Bodriganal's roof is four stories up, so we can also see around another corner, where shouts alert us to ten more policemen caning a passer-by, ramming him into a metal shutter, dragging him by the T-shirt and cracking their sticks over his head. We look back to the first demonstrator. He seems unconscious, but the police are still beating him. A woman on the terrace of her house three floors directly above screams and throws a pail of water over them. The police respond by picking up bricks from the ground and throwing them through two of her windows. Then they drag the protester's body away, and walk back down the lane towards us, laughing. One of them spies me and my notepad and shouts: "Do not write motherf***er." Bodriganal sighs. "It's been like this for 14 days," he says. "There's no human rights here. If that guy's dead, you'll never find the body. And if he's alive now, believe me, he's dead anyway."

That, in short, is the sad state of affairs in Kathmandu, and much of Nepal, which is suddenly experiencing something like its own intifada. After sacking three governments in three years, King Gyanendra took power 14 months ago in a coup backed by the Royal Nepalese Army. In a country facing what was then a nine-year-old Maoist rebellion that was making steady advances, many citizens actually applauded what they saw as decisive action against the rebel threat. In addition, Nepal's political parties had proved themselves singularly inept at much of anything since democracy arrived in 1990, their power squabbles producing 14 prime ministers in as many years and their corruption eating away at the economic development that each new government promised.

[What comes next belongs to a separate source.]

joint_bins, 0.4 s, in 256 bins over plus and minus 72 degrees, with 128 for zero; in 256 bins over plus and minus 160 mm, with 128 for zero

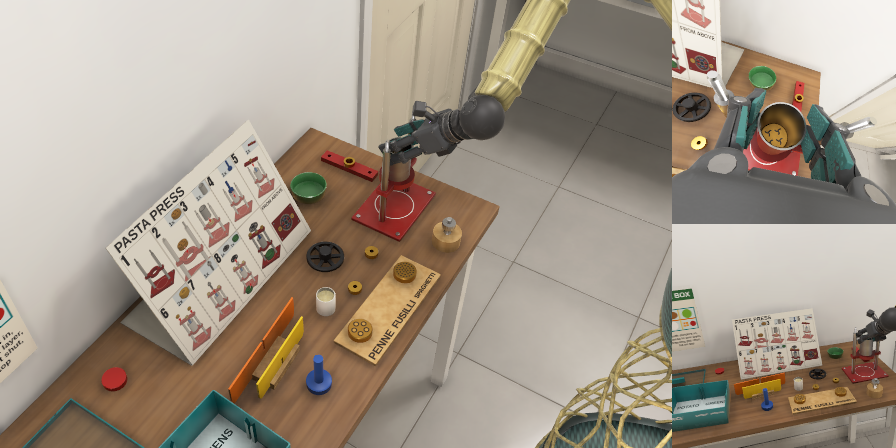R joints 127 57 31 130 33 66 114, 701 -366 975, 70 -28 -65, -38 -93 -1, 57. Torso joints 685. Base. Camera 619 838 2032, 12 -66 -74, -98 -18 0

But the King never followed through. The Maoists continued to kill, maim and extort at will in the countryside. And instead of reinvigorating democracy as he promised, Gyanendra concentrated on an autocratic gutting of civil society, periodically arresting hundreds of political activists, lawyers, journalists and human rights workers. Facing a collapsing economy, a future as the laggard of Asia, and three bad choices in front of them — the King, the Maoists or the corrupt political parties — Nepal erupted in early April.

Mass demonstrations are taking place in almost every major city. So far more than ten people have been killed by the police, although the protesters claim the security forces have carted off many more bodies. And as much as the parties and the Maoists try to claim ownership of the protests, they are bigger than any one organization. Professors, civil servants, lawyers, even a gay rights group, have declared their allegiance to "the movement." But the movement itself is largely made up of teenage or twenty-something kids in Nirvana and Metallica T-shirts. "You cannot say this is the Maoists, or the parties," says Bodriganal as we watch another pitched battle a street away, where police and demonstrators hurl bricks at each other over a barricade of burning tires. "Doctors, engineers, pilots are all there. It's the people."

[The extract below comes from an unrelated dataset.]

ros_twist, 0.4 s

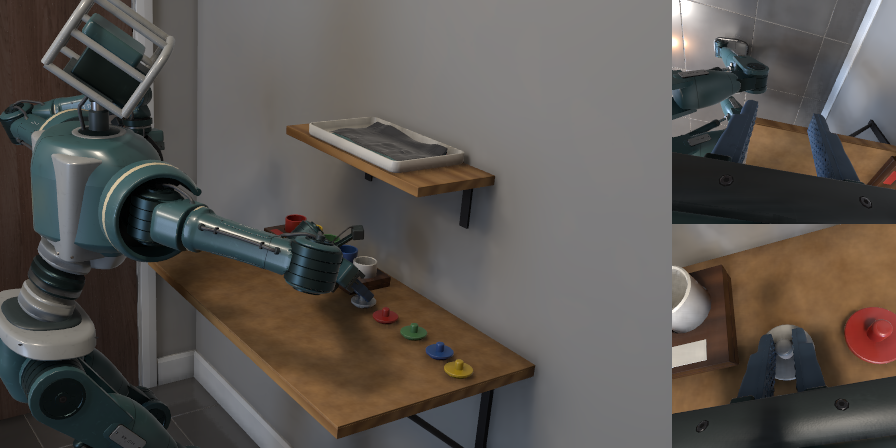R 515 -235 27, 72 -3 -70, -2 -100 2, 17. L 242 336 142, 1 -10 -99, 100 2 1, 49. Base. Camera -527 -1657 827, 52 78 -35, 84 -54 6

The downside of that is that with no leader, no ideology and no apparent organization, the protests have no discernible direction. Political party leaders had promised that today hundreds of thousands of people would march on the palace and demand Gyanendra's head. Instead, with the palace merely a few miles away, the demonstrators chose to confront the police and army deployed along Kathmandu's ring road, turning it into a circle of fire around the capital. At least three people died when police opened fire on one protest in Kalanki to the southwest, and all afternoon the entire city was wailing with ambulance sirens.

Protesters chant that they want the King to go. But in conversation they admit they cannot envisage their kingdom without a monarchy. Some speak of their frustration. Others, some mere children, are simply exhilarated at the chance to throw rocks at authority: before the violence started, many were singing and dancing in the streets."We're having some fun here, aren't we?" one shouted to me as he hurled brick after brick. Perhaps. But people are dying, and neither Bogriganal or I see anyone with a plan that will stop it.